Matthew Yglesias' book of earlier this year, Heads in the Sand, has two ambitious aims. Yglesias tries to discredit the Republican Party's foreign policy since 11 September 2001, and to argue that the Democrats' poor handling of what ought to have been an electoral advantage has meant that come an election, foreign policy and national security issues nonetheless benefit the Republicans. It is a multifacted argument, making many points persuasively. One of his critiques of some conservative thinking on foreign policy he sums up as the "Green Lantern Theory of Geopolitics". Yglesias describes this theory in terms of "the American right's valorization of willpower as the primary variable in successful war-fighting":
"In this view, there are essentially no objective limits to U.S. military might... As a premise for a foreign policy ... it leaves much to be desired. Unfortunately, since at least the wake of the Vietnam War, U.S. conservatives have tended to espouse a Green Lantern Theory of Geopolitics, believing that U.S. force can achieve essentially anything as long as the will to use it exists."

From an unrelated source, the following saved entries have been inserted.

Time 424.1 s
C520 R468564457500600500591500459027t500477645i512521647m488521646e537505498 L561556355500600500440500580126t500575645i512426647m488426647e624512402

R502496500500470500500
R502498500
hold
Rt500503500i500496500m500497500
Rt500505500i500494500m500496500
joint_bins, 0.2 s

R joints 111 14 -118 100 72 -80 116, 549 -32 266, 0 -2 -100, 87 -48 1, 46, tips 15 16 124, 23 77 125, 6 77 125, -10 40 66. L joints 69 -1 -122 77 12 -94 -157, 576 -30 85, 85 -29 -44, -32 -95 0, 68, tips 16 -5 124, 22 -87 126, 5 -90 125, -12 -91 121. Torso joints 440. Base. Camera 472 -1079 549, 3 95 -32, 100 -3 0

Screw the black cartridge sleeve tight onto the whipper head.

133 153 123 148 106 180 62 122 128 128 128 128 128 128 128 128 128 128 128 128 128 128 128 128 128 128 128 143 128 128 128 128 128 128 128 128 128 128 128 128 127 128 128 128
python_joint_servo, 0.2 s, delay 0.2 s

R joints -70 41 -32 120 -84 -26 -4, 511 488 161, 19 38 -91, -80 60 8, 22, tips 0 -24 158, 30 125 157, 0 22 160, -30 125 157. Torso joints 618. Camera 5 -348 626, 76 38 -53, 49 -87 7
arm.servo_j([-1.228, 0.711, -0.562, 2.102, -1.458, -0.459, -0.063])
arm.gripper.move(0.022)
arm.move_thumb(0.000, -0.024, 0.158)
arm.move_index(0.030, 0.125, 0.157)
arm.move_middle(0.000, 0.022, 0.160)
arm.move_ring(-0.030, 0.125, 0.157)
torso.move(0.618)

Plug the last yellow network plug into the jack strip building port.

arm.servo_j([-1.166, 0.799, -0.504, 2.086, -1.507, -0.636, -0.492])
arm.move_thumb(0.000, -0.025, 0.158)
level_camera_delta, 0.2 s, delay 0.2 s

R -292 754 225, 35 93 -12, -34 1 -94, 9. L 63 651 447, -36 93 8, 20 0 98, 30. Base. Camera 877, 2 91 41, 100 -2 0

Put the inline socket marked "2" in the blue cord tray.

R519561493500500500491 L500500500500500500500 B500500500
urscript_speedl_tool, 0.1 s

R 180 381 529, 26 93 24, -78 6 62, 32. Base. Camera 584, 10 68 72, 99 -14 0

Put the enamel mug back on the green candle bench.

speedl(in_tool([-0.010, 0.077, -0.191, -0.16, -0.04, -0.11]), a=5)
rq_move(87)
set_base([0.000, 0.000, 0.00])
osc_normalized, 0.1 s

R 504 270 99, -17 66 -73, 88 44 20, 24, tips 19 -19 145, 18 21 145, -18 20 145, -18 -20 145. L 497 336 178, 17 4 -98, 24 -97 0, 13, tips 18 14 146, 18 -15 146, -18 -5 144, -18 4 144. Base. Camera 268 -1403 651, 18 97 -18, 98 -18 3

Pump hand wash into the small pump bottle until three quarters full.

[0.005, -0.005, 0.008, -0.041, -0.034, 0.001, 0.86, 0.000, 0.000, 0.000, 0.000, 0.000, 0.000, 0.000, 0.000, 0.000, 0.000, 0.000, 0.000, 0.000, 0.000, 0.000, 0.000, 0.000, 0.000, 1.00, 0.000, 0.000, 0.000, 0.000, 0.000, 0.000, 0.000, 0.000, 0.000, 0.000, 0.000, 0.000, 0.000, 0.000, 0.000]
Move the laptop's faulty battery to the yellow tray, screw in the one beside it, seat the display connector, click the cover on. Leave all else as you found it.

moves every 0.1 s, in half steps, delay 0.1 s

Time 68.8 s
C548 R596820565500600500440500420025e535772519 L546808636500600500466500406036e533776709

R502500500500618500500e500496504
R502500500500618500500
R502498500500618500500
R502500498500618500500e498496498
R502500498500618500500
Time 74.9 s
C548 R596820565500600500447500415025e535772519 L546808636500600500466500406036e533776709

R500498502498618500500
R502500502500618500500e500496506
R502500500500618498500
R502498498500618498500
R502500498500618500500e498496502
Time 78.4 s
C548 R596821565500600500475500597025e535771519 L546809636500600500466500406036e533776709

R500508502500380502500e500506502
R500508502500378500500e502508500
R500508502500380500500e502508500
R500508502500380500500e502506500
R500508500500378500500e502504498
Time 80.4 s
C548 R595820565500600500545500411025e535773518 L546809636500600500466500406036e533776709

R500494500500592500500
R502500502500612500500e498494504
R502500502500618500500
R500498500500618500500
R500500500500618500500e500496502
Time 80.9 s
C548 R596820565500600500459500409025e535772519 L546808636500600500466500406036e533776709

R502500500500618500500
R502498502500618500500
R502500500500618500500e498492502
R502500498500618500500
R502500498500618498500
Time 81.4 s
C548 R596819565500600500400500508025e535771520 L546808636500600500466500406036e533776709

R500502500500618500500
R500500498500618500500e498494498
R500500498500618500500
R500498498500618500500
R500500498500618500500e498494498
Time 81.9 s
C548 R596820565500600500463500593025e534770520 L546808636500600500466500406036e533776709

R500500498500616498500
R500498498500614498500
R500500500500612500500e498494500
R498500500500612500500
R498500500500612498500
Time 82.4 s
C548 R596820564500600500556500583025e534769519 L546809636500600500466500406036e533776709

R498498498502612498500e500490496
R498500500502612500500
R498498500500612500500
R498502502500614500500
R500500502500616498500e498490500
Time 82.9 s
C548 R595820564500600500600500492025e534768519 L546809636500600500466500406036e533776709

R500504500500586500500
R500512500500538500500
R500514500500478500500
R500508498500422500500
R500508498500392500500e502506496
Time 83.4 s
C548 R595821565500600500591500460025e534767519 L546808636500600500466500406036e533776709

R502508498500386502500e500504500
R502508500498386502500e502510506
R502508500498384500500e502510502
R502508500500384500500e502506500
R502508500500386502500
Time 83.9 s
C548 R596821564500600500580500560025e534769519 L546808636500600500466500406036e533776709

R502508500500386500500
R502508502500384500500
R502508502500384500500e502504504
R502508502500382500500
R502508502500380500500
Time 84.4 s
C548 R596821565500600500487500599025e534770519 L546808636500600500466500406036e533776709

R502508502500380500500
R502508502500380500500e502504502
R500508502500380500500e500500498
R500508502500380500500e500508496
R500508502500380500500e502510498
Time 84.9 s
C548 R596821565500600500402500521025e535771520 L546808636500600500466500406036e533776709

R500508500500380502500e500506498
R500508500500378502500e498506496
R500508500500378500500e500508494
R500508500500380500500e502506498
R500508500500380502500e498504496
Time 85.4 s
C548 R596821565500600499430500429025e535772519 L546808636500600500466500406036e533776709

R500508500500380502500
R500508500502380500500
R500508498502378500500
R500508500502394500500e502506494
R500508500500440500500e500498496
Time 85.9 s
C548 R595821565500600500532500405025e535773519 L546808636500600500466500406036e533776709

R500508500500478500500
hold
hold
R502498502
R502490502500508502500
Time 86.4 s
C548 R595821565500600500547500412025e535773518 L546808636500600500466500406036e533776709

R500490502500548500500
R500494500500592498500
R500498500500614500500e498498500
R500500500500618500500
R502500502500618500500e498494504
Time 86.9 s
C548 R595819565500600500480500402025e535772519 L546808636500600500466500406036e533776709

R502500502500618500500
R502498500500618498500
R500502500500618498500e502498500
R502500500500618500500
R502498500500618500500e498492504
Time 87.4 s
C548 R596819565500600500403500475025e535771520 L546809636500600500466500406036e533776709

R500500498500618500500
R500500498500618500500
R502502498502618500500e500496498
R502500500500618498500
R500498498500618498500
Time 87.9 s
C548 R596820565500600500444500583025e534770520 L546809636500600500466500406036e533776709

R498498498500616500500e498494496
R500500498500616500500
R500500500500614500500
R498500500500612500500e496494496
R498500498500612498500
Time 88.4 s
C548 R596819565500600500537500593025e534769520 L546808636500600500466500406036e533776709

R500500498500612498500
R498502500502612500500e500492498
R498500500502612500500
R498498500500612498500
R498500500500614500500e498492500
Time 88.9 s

For a further elucidation of the Green Lantern Theory, Yglesias first talked about it (named, by the way, after a series of comics) in a blog post two years ago.
Even if this overstates the degree to which anyone holds to quite this formulation, this argument does get across a point about opportunity costs and setting priorities that those who advocate American global leadership cannot ignore. Will and resolve do dictate how much, if anything, America will choose to sacrifice in order to see her interests or values defended. But objective factors must and do also play a major role. American power and influence are clearly substantial, but just as considerable are the many troublespots around the world. America lacks not so much the will to assert herself against every regime and terrorist group with contrary values and interests as the military resources.
As in all things, finite resources means trade-offs and opportunity costs, and getting involved in a certain conflict or a particular part of the world makes it much more difficult to become involved in another in the same way. There is a degree to which the fiercest supporters of American global intervention make their case as a mixture of a moral obligation and an imagining of what would happen in the worst case scenario - but divorced from any question of cost or available resources.
But it is precisely in order to concentrate American power where it matters most that such considerations must form the part of any reasoning on foreign policy, and priorities must be set. This, in turn, may mean showing less resolve in some parts of the world because, by a brutal least-worst calculation, allowing something unwelcome to happen matters less there than elsewhere.
Everyone accepts this reality to some extent, but discussion of foreign policy that ignores it - that talks of facing off one looming threat without paying lip service to the issue of finite resources, without acknowledgeing that troops in one part of the world cannot be in another - is missing something vital.